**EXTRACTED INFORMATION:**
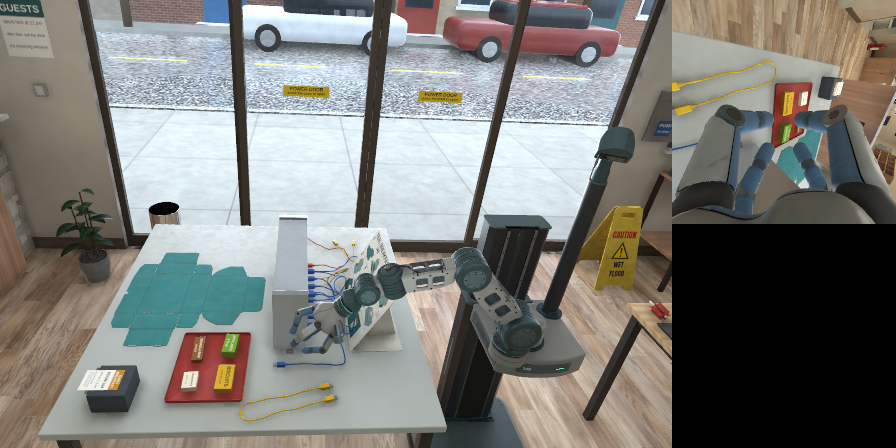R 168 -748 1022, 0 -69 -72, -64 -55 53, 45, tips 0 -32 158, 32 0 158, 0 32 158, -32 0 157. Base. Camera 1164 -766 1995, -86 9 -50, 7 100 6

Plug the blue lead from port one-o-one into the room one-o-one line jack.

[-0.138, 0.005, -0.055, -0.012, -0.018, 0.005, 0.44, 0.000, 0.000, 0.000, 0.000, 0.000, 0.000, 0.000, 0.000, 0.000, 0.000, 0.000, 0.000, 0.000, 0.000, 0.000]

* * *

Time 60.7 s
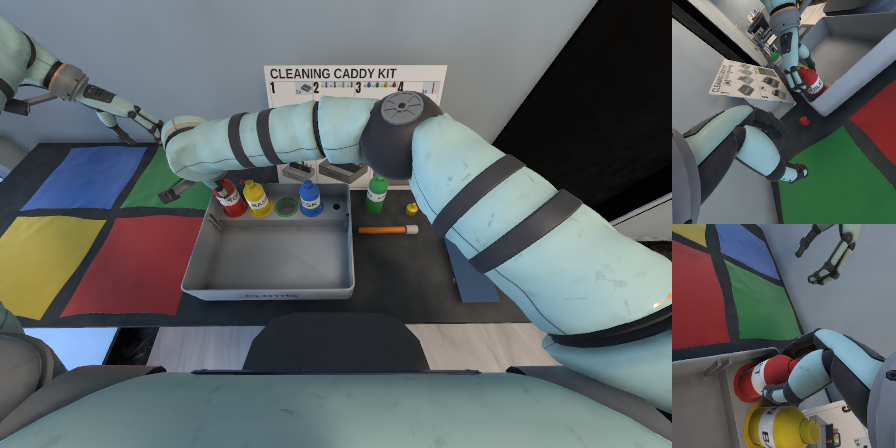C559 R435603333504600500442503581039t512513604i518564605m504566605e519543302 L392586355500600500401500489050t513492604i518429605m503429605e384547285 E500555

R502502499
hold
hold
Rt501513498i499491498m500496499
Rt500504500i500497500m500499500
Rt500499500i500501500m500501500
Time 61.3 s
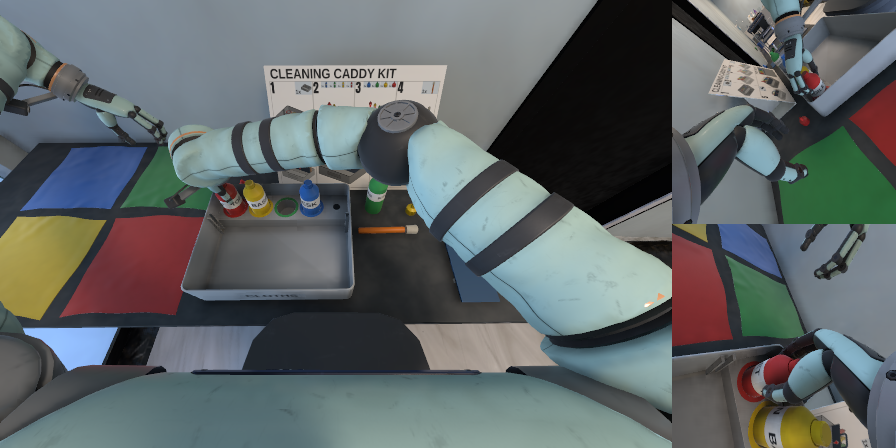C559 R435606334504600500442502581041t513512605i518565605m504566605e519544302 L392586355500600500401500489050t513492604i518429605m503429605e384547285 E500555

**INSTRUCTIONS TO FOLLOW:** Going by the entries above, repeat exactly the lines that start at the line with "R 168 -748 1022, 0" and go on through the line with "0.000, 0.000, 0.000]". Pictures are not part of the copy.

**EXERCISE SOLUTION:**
R 168 -748 1022, 0 -69 -72, -64 -55 53, 45, tips 0 -32 158, 32 0 158, 0 32 158, -32 0 157. Base. Camera 1164 -766 1995, -86 9 -50, 7 100 6

Plug the blue lead from port one-o-one into the room one-o-one line jack.

[-0.138, 0.005, -0.055, -0.012, -0.018, 0.005, 0.44, 0.000, 0.000, 0.000, 0.000, 0.000, 0.000, 0.000, 0.000, 0.000, 0.000, 0.000, 0.000, 0.000, 0.000, 0.000]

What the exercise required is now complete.